GoogleCodeExporter commented 9 years ago
This is pure nonsence, why not abstract the ids then into a super class such as 
MorphiaEntity and all of them inherit the id from it? 

Original comment by fady.ma...@gmail.com on 28 Nov 2011 at 2:40

GoogleCodeExporter commented 9 years ago
You can do whatever you like. 

Not everyone uses the same type for @Id in every entity. You are making a lot 
of assumptions about use patterns here.

The @Id field is just a unique (and immutable) field which used by the system 
(mongodb).

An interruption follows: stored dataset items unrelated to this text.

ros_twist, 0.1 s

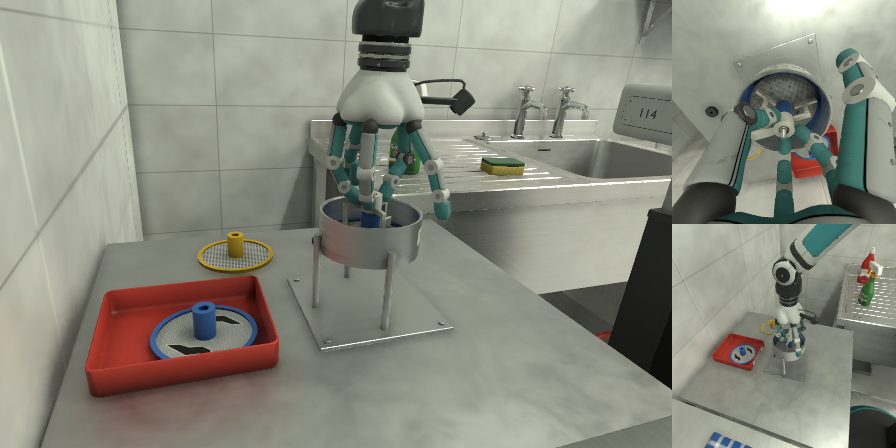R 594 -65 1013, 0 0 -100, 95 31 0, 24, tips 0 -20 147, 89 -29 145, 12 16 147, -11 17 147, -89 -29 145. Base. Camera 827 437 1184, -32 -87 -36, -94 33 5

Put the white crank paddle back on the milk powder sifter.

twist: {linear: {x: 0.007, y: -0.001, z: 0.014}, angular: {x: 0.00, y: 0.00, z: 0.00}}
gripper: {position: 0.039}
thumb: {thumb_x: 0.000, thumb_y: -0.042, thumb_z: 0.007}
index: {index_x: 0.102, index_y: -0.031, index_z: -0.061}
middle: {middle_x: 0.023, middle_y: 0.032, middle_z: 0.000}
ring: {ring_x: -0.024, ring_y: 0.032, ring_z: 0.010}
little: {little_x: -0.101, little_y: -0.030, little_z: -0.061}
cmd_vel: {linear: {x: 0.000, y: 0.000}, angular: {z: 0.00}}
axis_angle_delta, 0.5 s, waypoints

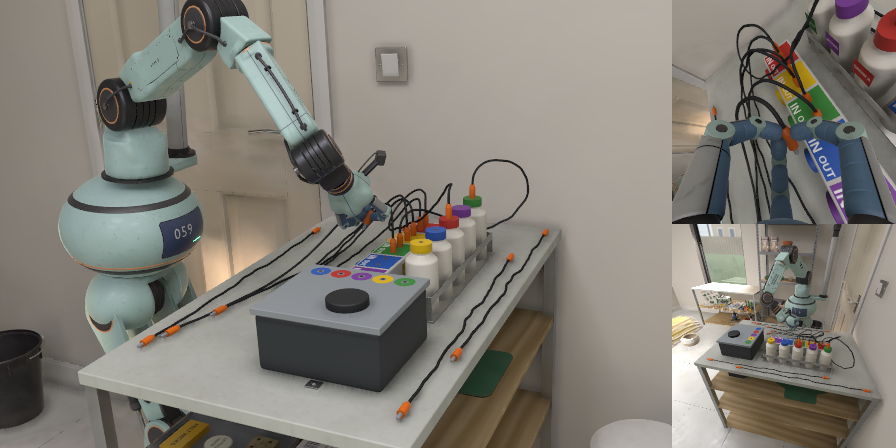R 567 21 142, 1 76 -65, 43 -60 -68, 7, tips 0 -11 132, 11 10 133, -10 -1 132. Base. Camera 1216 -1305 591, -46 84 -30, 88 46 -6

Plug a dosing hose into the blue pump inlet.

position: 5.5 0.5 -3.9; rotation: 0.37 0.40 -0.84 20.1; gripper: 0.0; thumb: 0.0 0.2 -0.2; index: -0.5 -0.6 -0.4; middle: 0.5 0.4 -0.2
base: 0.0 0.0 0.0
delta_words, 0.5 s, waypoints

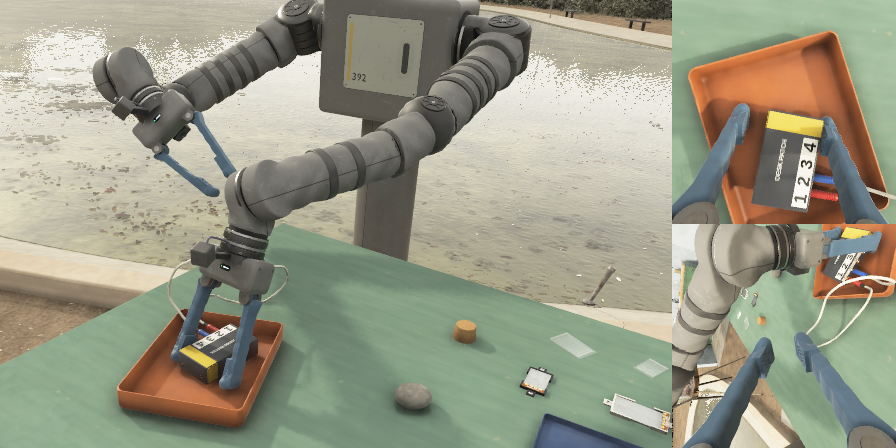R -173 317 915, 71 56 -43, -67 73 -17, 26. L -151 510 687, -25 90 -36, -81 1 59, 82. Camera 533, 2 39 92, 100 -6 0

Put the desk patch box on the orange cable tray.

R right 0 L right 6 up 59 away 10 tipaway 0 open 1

It really only is special because there is an index created for it 
by default and if you don't provide a value then an ObjectId will be assigned 
to it.

Original comment by scotthernandez on 28 Nov 2011 at 2:46

GoogleCodeExporter commented 9 years ago
The issue is not the id, the issue is with the broken API. Even with that 
approach:

datastore.delete(entity) // won't work,
datastore.merge(entity)  // won't work either

What's the usecase of those classes? 

Original comment by fady.ma...@gmail.com on 28 Nov 2011 at 2:54

GoogleCodeExporter commented 9 years ago
The issue is not the id, the issue is with the broken API. Even with that 
approach:

datastore.delete(entity) // won't work,
datastore.merge(entity)  // won't work either

What's the usecase of those classes?